Пример. По указанному способу изготовлен микропрепарат из желчи в октябре 2015 года. В хорошем состоянии микропрепарат использовался на учебных занятиях и в научно-исследовательской работе в феврале 2024 года для демонстрации и идентификации клеток эпителия желчевыводящих путей, попавших в желчь у животных. В окрашенных препаратах желчи также были показаны клетки крови и бактериальные клетки, попавшие в желчь из-за острого гнойного воспаления при моделировании описторхоза у животных в эксперименте.

Изобретение относится к медицине и биологии.

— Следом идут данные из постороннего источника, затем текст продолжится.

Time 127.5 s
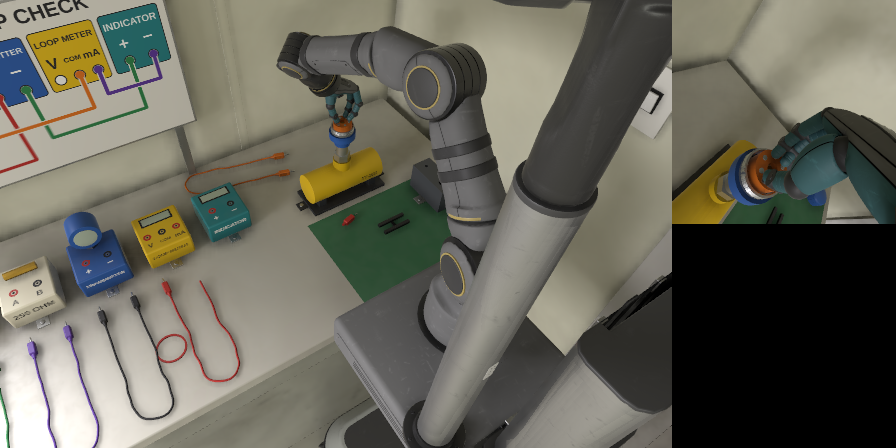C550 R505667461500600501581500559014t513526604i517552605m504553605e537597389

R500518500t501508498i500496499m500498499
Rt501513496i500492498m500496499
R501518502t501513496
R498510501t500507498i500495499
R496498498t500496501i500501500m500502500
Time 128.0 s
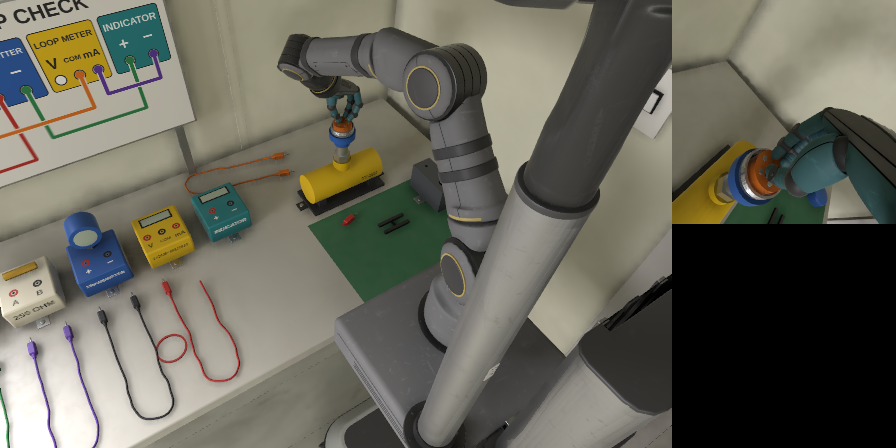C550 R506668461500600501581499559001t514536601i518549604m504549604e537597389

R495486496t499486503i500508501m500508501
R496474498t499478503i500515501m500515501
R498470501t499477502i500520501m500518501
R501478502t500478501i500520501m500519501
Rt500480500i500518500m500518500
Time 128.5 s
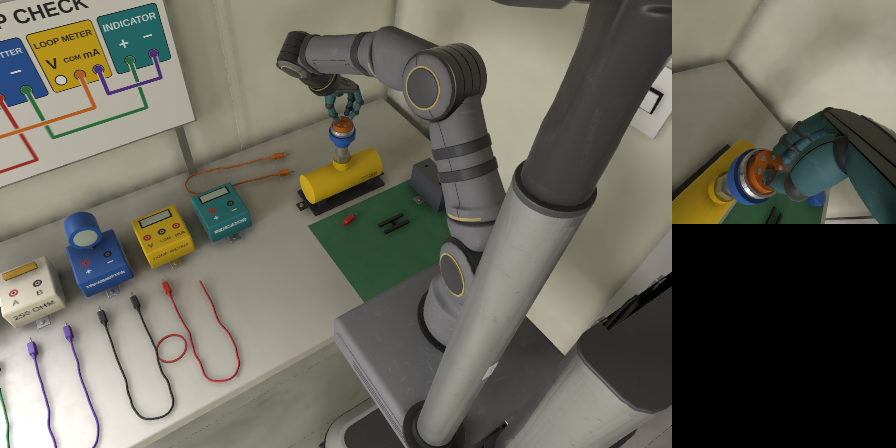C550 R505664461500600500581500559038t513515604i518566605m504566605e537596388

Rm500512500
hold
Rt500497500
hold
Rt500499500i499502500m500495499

Раскрыт способ изготовления микропрепаратов из желчи долгосрочной визуализации для цитологического исследования, заключающийся в том, что проводят подготовку желчи, двух предметных стекол, спиртового раствора основного фуксина и зажима для просушивания гистологических препаратов, затем на одно предметное стекло помещают каплю желчи, наносят каплю спиртового раствора фуксина и плотно накрывают вторым предметным стеклом и совершают несколько круговых движений, не разъединяя стекла, фиксируют их с помощью зажима для просушивания гистологических препаратов и в таком виде просушивают. Изобретение обеспечивает возможность многоразового использования его для учебных, научно-исследовательских и диагностический целей. 1 з.п. ф-лы, 1 пр.

Способ изготовления микропрепаратов из желчи долгосрочной визуализации для цитологического исследования, включающий подготовку желчи, двух предметных стекол, спиртового раствора основного фуксина и зажима для просушивания гистологических препаратов, отличающийся тем, что на одно предметное стекло помещают каплю желчи, наносят каплю спиртового раствора фуксина, плотно накрывают вторым предметным стеклом и совершают несколько круговых движений, не разъединяя стекла, фиксируют их с помощью зажима для просушивания гистологических препаратов и в таком виде просушивают.